Sánchez mix of party colleagues and experienced figures from outside politics is being described in Spain as a feminist cabinet. In a televised statement, he said his new government was made up of people who shared the same vision of a progressive society that was both modernizing and pro-European.
He spoke of Europe as our new homeland and said he saw his cabinet as a faithful reflection of a change in Spain that had emerged on 8 March through a feminist movement. An estimated five million women across the country staged a feminist strike on that day against wage inequality and gender violence.
It marked, said the new prime minister, a before and an after, in Spanish society.
One of the biggest jobs has gone to Carmen Calvo, a Socialist who will become deputy prime minister and take charge of a reinstated equality ministry. Some of the other new ministers are:
Spain's new government of 18, including Pedro Sánchez himself, is 61.1% women - the highest proportion in the country's history. Only a handful of countries have governments where at least 50% of ministers are women.
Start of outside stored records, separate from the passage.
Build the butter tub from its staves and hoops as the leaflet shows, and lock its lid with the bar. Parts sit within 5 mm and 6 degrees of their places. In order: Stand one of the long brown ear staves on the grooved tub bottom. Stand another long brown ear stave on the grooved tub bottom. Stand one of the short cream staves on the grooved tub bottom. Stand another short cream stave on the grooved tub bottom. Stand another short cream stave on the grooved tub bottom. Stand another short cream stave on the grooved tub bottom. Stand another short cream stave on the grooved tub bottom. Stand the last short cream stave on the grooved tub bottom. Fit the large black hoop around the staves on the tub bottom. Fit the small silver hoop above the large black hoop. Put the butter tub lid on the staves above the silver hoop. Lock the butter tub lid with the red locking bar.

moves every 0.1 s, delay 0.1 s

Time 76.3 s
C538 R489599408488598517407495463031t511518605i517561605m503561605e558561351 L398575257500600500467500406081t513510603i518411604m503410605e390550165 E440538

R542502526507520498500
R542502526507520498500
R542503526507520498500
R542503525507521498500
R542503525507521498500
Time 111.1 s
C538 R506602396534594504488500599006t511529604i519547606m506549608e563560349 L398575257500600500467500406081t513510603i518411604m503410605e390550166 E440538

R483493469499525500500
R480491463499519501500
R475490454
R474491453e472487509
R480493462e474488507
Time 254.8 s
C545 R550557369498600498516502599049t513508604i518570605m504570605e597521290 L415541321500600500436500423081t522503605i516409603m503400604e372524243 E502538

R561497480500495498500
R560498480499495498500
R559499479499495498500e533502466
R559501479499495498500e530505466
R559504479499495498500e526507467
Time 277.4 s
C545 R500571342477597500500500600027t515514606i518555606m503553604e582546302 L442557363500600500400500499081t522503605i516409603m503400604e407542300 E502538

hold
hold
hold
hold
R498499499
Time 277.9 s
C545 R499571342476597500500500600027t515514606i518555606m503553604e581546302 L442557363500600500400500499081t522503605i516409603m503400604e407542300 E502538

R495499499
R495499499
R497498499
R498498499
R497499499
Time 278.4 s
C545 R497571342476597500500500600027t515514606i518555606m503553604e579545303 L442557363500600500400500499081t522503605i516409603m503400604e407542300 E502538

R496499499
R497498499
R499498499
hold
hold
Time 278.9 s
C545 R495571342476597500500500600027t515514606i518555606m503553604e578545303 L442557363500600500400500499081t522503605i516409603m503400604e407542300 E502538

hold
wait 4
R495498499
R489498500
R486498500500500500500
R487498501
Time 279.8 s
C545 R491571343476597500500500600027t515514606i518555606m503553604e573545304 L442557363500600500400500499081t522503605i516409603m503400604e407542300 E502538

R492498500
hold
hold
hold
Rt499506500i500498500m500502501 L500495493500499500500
They include France, Sweden and Canada.
Mr Sánchez has promised to call elections in less than two years and has inherited the outgoing government's budget for 2018 and is looking for a formula that will give him victory at the polls. He may have only 84 seats out of 350 and will struggle to pass reforms, but he hopes to at least dangle enticing plans before Spanish voters.
Conservative Popular Party leader Mariano Rajoy, who took office in 2011, lost his job as prime minister last week after losing a no-confidence motion in parliament.
Sánchez won the support of six other parties to remove Mr Rajoy in the wake of a massive corruption scandal. However, his party only has a quarter of the seats in parliament.